The next type of speech act is commissives. Commissives speech acts are the act of committing to future actions. This type of speech act shows the intention of the speaker in the future which will be made to happen in later moments. One example of commissive is “I will come to your home tonight”.

This example shows that the speaker intends to come to the hearer’s home at the nighttime of the day the utterance is said. Therefore the speaker commits that he/she will come to the speaker’s home at night. In simple English, the term of this speech act is commonly called promise.

Expressives are the type of speech act that shows the expression of the speaker via utterance. For example, “I’m sorry”, “I like it”, “Thank you”.

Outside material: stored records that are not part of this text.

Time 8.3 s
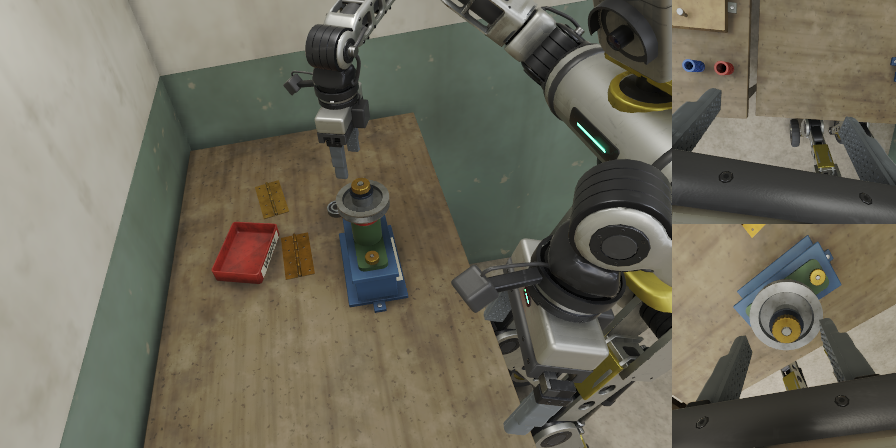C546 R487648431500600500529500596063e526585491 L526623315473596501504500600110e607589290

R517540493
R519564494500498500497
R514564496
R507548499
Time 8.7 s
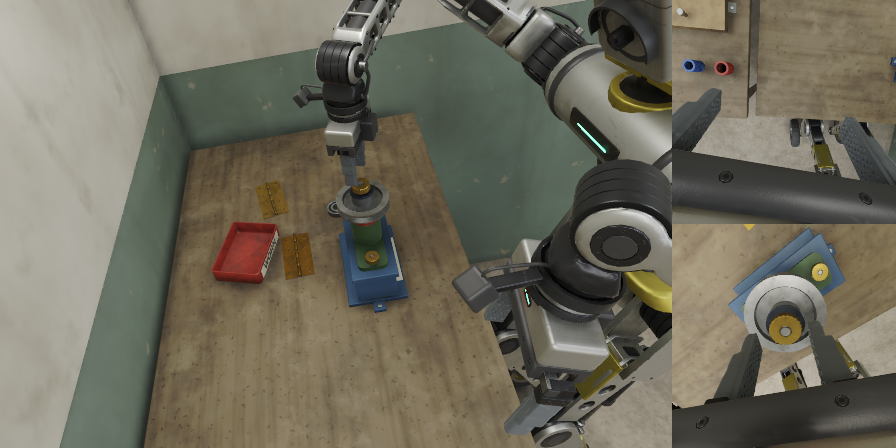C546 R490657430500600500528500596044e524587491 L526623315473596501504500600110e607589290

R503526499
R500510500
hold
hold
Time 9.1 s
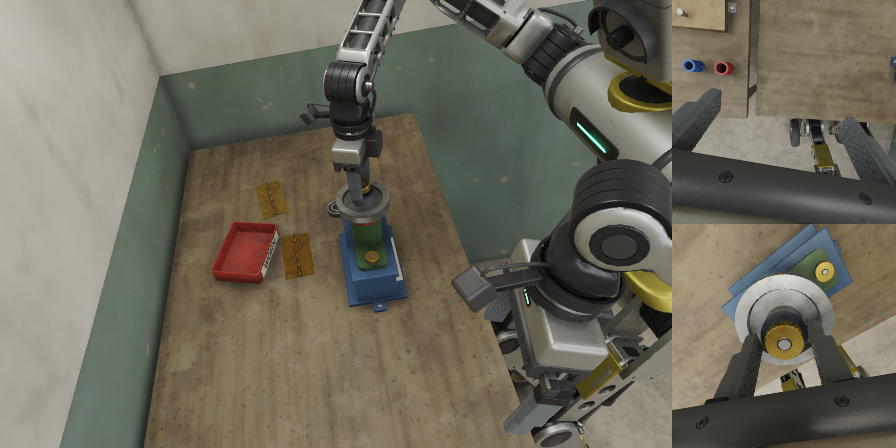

These examples show how the speaker feels about a situation. In a time when the speaker spoils coffee over someone else’s shirt, he/she will say “I’m sorry”, when in time the speaker is given a slice of cheese and likes it then he/she will say “I like it” or “Thank you”, and so on.

Another type of speech act is directives. This type of speech act aims to make someone else do something that the speaker desires. For instance,

“could you lend me a pen?” this utterance shows that the speaker requests a pen from someone else, he/she indirectly order the other person to lend him a pen this gesture is also available in a more direct way as “Lend me a pen!”

These utterances intend to make the hearer act conveyed in the utterance itself.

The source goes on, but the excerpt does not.